Ce qui surtout dut le toucher au cœur, ce fut la conduite des évêques, membres du concile, qui avaient préféré encourir une accusation infâme et se laisser mettre aux fers comme des incendiaires convaincus plutôt que de le renier comme on le leur proposait, et de communiquer avec « le loup, le pirate, le bourreau » usurpateur de son église. Si la conduite de ces évêques, qui avaient siégé parmi ses juges, était une protestation de son innocence en face de la chrétienté tout entière, en face de l’empereur, en face du préfet de la ville et de ses inquisiteurs, elle contenait aussi la condamnation solennelle de ces autres évêques, ses adversaires, qui poursuivaient lâchement en eux la minorité du concile. Il écrivit à ces courageux athlètes, pour les remercier et les bénir, une lettre magnifique intitulée : « Aux évêques, prêtres et diacres emprisonnés pour la religion, » voulant y joindre aussi ses anciens compagnons du sanctuaire. Il les croyait encore dans les prisons de Constantinople, car on ne put connaître que beaucoup plus tard à Cucuse le décret du 29 août, en vertu duquel ils avaient été relâchés et leur peine commuée en un exil perpétuel.

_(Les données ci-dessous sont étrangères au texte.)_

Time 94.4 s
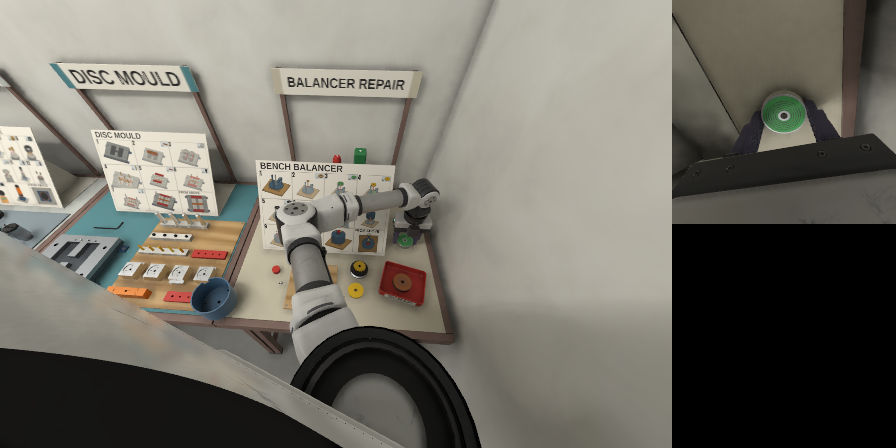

« Vous êtes heureux, leur écrivait-il, à cause de votre captivité, de vos liens, de vos chaînes, heureux, dis-je, et trois fois heureux et mille fois encore. Vous vous êtes attiré l’admiration du monde entier, même de ceux qui sont loin de vous par la distance et par le temps. Partout, sur la terre comme sur la mer, on chante vos glorieuses actions, votre courage, votre constance dans vos sentimens, la sainte indépendance de vos âmes. Rien de ce qu’on regarde comme effrayant n’a pu vous ébranler ; ni tribunal, ni bourreau, ni diversité de tortures, ni menaces annonçant des morts sans nombre, ni juges soufflant le feu par la bouche, ni adversaires grinçant des dents et dressant autour de vous des embûches, ni calomnies, ni accusations impudentes, ni enfin la mort étalée chaque jour devant vos yeux, rien n’a pu vous faire trembler ; au contraire la persécution même se changeait en consolation pour vous. C’est pour cela que tous vous couronnent et vous proclament à l’envi, non-seulement vos amis, mais vos ennemis et vos persécuteurs ; si ces derniers ne le font pas hautement, regardons au fond de leurs consciences, nous verrons qu’ils vous admirent comme nous. Tel est le caractère de la vertu, ceux mêmes qui la combattent lui rendent justice ; tel est aussi celui de la perversité, ceux qui la pratiquent la condamnent… »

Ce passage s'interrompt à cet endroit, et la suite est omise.